1 – Língua original: espanhol.
2 – Regulamento (CE) n.° 40/94 do Conselho, de 20 de Dezembro de 1993, sobre a marca comunitária (JO 1994, L 11, p. 1).
3 – T‑88/00, Colect., p. II‑467.
4 – N.os 31 e 32 do acórdão impugnado.
5 – N.° 35 do acórdão impugnado.
6 – N.° 36 do acórdão impugnado.
7 – N.° 37 do acórdão impugnado.
8 – N.° 39.
9 – Acórdão de 19 de Setembro de 2002, DKV/IHMI, «Companyline» (C‑104/00 P, Colect., p.
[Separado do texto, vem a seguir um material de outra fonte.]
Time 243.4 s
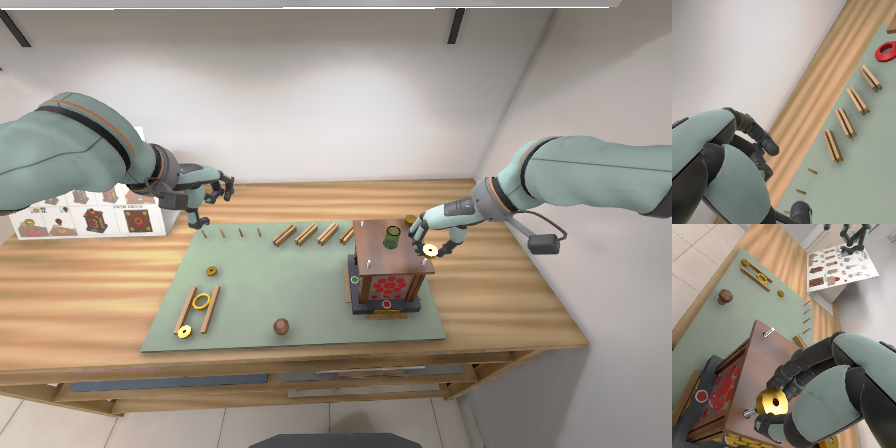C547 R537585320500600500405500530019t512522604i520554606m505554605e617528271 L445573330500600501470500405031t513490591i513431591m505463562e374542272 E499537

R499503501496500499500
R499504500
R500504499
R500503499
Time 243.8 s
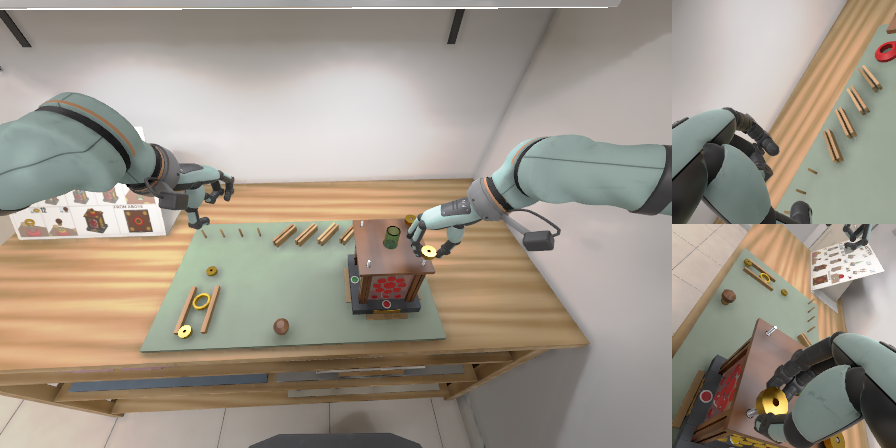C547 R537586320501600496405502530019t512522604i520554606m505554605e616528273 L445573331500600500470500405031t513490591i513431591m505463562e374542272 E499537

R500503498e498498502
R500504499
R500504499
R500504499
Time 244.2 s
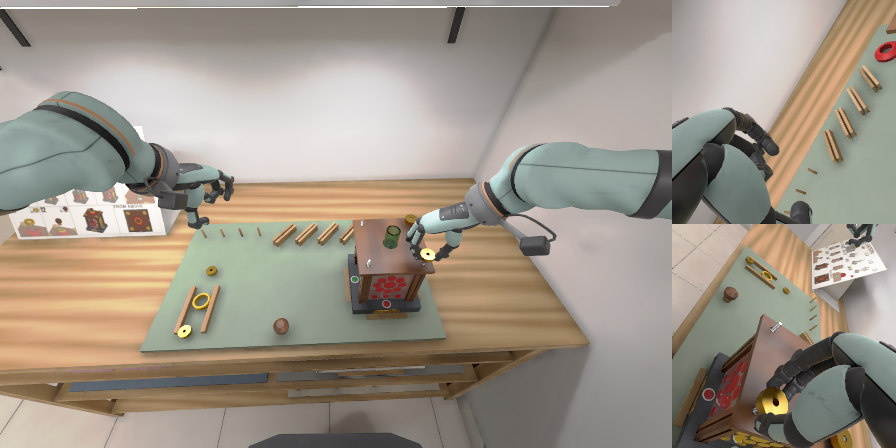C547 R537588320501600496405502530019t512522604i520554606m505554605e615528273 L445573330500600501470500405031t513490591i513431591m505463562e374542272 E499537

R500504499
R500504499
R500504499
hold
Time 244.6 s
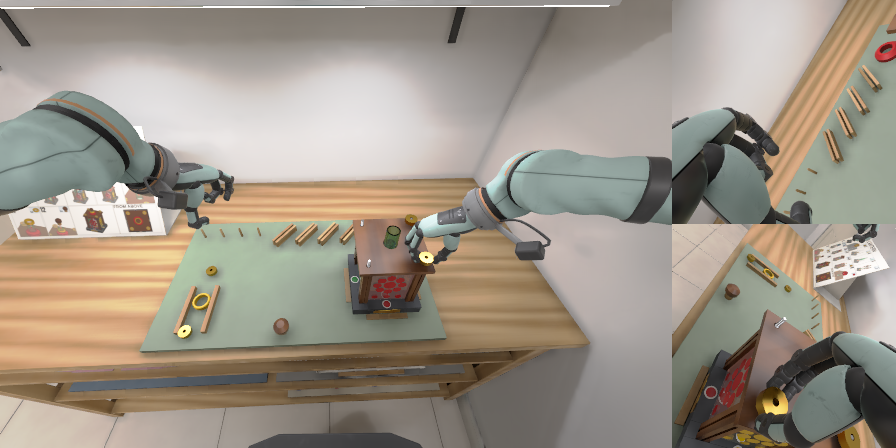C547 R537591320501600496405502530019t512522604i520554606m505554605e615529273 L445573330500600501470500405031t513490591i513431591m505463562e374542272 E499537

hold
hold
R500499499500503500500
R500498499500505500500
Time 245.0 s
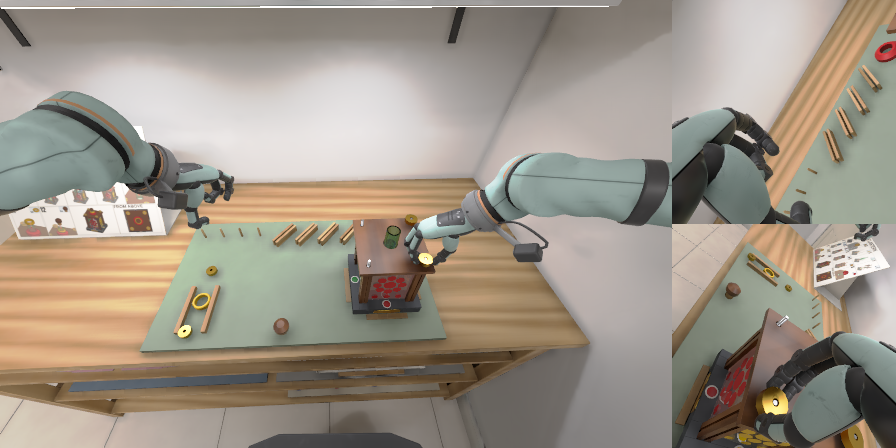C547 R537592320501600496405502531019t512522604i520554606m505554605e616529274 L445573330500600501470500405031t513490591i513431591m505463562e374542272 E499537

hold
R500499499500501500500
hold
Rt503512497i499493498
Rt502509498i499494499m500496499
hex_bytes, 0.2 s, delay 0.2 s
I‑7561, n.° 29).
10 – Processos apensos C‑456/01 P e C‑457/01 P, ainda pendentes no Tribunal de Justiça.
11 – C‑383/99, Colect., p. I‑6251 (a seguir «acórdão BABY‑DRY»).
12 – Acórdão de 12 de Fevereiro de 2004 (C‑363/99, ainda não publicado na Colectânea, a seguir «acórdão Postkantoor»).
13 – N.° 70 das conclusões.
14 – Acórdão de 23 de Outubro de 2003 (C‑191/01 P, ainda não publicado na Colectânea).
15 – N.° 76 das conclusões.
16 – Primeira Directiva 89/104/CEE do Conselho, de 21 de Dezembro de 1988, que harmoniza as legislações dos Estados‑Membros em matéria de marcas (JO 1989, L 40, p. 1).
17 – Acórdão de 20 de Março de 2003, LTJ Diffusion (C‑291/00, Colect., p. I‑2799, n.° 53).
18 – Acórdão Postkantoor, já referido na nota 12 supra, n.° 100.
19 – Já referido na nota 9 supra.
20 – C‑326/01 P, ainda não publicado na Colectânea.
21 – C‑150/02 P, ainda não publicado na Colectânea.
22 – V. n.° 10 supra.
23 – Já referido na nota 11 supra.
24 – Acórdãos do Tribunal de Primeira Instância de 31 de Janeiro de 2001, Taurus‑Film/IHMI, «Cine Action» (T‑135/99, Colect., p. II‑379, n.° 27), e de 31 de Janeiro de 2001, Mitsubishi HiTec Paper Bielefeld/IHMI, «Giroform» (T‑331/99, Colect., p. II‑433, n.° 24).
25 – T‑138/00, Colect., p. II‑3739, n.° 46.
26 – C‑210/96, Colect., p. I‑4657.
27 – .Ibidem, n.° 31.
28 – V. acórdãos de 28 de Janeiro de 1999, Sektkellerei Kessler (C‑303/97, Colect., p. I‑513, n.° 36); de 13 de Janeiro de 2000, Estée Lauder (C‑220/98, Colect., p. I‑117, n.° 27), e de 21 de Junho de 2001, Comissão/Irlanda (C‑30/99, Colect., p. I‑4619, n.° 32).
29 – V. acórdão de 22 de Junho de 1999, Lloyd Schuhfabrik (C‑342/97, Colect., p. I‑3819, n.° 26).
30 – Acórdão de 18 de Junho de 2002, Philips (C‑299/99, Colect., p. I‑5475, n.° 63).
31 – V. conclusões de 16 de Setembro de 1999 do advogado‑geral N. Fennelly no processo que deu origem ao acórdão Estée Lauder, já referido na nota 28 supra, n.° 29.
32 – Como fez o Tribunal de Primeira Instância no acórdão Giroform, já referido na nota 24, supra.